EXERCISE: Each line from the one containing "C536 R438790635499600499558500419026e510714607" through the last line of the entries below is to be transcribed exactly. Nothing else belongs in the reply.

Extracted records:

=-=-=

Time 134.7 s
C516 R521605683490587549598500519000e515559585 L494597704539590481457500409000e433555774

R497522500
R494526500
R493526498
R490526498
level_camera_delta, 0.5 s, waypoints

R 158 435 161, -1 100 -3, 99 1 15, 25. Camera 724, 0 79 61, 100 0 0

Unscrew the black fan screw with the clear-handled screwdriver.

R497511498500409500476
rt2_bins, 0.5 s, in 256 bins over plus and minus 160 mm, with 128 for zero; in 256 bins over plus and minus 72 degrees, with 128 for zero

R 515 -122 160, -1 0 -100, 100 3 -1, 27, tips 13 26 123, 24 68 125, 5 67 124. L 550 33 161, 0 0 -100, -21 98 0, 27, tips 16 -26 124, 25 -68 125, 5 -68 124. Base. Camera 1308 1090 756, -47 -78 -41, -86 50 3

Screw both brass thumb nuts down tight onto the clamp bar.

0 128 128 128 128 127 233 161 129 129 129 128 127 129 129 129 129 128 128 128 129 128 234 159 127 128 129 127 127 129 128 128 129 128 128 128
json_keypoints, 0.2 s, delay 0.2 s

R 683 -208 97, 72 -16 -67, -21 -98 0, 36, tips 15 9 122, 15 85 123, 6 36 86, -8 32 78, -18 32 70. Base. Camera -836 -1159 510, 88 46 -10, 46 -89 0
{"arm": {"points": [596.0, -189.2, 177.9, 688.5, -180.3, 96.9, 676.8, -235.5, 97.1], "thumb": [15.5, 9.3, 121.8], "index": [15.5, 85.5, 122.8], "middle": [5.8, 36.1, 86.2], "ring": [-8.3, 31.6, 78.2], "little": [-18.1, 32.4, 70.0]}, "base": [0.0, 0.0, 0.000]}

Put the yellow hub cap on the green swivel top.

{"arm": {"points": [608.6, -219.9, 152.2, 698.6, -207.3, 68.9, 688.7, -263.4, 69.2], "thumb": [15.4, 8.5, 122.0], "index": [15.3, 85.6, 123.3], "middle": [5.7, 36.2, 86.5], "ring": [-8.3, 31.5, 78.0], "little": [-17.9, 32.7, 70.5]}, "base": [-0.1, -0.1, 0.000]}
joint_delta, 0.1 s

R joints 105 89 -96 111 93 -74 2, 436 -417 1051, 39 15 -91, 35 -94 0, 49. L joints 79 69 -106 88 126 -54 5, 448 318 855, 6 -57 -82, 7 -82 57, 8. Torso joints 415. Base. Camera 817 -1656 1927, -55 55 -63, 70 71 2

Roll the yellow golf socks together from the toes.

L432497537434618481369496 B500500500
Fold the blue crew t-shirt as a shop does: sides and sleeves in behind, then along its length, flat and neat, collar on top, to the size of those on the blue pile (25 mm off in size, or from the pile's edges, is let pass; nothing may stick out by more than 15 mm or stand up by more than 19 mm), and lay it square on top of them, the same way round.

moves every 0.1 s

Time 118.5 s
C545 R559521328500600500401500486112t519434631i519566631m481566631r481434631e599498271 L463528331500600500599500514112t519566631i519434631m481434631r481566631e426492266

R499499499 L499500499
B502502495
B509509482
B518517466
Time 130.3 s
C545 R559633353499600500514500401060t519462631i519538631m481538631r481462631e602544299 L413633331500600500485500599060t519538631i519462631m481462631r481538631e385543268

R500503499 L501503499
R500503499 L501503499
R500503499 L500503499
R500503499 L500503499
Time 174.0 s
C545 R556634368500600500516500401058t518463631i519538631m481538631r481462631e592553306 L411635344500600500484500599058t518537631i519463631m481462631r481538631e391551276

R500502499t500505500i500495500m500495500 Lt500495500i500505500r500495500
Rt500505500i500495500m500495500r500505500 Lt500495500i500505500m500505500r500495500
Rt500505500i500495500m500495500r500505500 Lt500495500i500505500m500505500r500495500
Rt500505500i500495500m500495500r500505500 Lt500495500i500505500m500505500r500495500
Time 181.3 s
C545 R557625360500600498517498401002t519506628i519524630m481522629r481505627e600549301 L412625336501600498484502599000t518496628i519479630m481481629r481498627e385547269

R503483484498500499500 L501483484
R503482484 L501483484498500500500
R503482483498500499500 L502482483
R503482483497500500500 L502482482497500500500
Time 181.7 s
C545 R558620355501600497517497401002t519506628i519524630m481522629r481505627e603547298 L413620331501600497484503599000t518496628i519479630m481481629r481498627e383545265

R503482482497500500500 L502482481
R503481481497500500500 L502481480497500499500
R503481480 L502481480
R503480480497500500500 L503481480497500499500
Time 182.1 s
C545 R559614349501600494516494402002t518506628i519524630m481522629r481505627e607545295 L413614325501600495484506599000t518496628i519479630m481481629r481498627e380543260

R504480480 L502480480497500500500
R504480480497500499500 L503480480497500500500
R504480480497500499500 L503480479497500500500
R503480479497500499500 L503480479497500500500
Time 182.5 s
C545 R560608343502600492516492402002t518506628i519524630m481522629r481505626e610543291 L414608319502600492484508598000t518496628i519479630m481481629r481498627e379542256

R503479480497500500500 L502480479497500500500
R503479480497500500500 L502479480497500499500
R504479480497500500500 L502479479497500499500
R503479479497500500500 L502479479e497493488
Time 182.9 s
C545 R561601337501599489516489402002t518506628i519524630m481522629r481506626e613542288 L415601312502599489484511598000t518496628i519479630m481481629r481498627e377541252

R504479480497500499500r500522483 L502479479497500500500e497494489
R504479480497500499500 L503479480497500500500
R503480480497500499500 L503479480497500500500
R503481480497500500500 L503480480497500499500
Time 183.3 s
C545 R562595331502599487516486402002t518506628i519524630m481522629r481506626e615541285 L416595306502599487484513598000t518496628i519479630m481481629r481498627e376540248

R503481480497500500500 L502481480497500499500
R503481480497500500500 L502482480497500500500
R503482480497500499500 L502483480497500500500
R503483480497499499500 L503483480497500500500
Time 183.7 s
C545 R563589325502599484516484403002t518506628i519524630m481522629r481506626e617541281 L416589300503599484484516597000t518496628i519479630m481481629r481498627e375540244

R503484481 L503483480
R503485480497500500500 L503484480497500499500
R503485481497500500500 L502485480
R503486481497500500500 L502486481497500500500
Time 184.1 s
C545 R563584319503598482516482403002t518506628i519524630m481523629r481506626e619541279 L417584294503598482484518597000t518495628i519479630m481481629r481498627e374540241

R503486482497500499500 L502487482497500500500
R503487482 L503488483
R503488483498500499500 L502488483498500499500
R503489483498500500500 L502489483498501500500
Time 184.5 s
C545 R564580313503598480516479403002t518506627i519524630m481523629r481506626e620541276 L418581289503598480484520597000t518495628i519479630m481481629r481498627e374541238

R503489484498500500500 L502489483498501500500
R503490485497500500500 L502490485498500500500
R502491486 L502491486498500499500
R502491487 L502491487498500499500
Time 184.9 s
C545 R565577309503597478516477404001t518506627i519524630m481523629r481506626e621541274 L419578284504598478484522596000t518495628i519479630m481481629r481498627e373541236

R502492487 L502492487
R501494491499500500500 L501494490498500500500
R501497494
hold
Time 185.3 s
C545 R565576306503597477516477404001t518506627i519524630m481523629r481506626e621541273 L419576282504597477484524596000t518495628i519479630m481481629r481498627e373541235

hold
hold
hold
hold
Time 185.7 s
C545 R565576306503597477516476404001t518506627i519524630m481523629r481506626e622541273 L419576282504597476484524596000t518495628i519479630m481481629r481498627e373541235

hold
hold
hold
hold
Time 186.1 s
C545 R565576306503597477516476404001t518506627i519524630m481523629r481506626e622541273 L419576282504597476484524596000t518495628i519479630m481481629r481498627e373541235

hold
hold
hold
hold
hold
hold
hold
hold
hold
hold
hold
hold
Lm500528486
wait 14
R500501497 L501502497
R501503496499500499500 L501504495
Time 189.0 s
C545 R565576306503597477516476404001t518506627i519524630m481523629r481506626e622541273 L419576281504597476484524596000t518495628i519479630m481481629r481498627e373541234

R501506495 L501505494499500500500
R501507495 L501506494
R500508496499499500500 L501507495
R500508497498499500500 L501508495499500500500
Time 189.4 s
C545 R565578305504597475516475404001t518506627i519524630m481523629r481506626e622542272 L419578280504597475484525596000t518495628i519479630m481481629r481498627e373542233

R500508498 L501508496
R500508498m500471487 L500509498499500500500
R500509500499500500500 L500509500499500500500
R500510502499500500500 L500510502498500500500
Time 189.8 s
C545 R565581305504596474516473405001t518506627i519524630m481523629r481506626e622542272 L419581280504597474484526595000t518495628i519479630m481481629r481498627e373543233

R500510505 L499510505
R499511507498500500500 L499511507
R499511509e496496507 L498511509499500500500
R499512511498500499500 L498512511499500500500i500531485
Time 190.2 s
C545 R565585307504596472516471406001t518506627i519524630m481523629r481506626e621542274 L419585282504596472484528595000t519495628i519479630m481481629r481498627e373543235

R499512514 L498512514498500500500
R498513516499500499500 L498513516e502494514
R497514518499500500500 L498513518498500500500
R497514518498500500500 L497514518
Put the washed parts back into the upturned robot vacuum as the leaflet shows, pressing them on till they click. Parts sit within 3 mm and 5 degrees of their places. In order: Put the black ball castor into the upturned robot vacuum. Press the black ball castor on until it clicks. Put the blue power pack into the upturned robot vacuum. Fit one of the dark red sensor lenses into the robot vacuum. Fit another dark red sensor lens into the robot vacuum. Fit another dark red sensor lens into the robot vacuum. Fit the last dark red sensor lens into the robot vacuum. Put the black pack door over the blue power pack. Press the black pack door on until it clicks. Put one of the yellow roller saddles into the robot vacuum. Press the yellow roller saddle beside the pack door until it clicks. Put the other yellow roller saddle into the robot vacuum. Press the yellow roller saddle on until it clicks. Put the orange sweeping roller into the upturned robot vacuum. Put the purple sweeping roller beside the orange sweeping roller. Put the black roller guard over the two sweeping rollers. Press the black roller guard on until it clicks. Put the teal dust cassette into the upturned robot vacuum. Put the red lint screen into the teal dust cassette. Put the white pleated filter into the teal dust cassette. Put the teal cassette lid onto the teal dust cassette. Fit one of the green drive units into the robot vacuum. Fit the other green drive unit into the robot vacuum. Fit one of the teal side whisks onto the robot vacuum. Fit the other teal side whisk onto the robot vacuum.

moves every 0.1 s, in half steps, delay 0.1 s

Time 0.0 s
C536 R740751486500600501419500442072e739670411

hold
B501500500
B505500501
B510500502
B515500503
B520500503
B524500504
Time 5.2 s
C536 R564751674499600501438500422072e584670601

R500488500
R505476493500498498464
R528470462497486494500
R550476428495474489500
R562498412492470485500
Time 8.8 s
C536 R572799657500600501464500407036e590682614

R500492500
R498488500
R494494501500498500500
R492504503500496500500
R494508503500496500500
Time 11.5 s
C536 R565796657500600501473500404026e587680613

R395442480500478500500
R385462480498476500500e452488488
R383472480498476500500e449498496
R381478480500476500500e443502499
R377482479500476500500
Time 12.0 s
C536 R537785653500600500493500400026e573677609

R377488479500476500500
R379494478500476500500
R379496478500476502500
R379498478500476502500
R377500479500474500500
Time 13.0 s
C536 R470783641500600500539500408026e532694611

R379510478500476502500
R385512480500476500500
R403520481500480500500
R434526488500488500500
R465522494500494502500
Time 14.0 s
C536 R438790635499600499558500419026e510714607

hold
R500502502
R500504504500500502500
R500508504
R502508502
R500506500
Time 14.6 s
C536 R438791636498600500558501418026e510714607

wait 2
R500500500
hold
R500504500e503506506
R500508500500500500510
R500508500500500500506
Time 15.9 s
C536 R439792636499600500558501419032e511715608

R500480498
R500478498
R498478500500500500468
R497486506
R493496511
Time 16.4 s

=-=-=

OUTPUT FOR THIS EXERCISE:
C536 R438790635499600499558500419026e510714607

hold
R500502502
R500504504500500502500
R500508504
R502508502
R500506500
Time 14.6 s
C536 R438791636498600500558501418026e510714607

wait 2
R500500500
hold
R500504500e503506506
R500508500500500500510
R500508500500500500506
Time 15.9 s
C536 R439792636499600500558501419032e511715608

R500480498
R500478498
R498478500500500500468
R497486506
R493496511
Time 16.4 s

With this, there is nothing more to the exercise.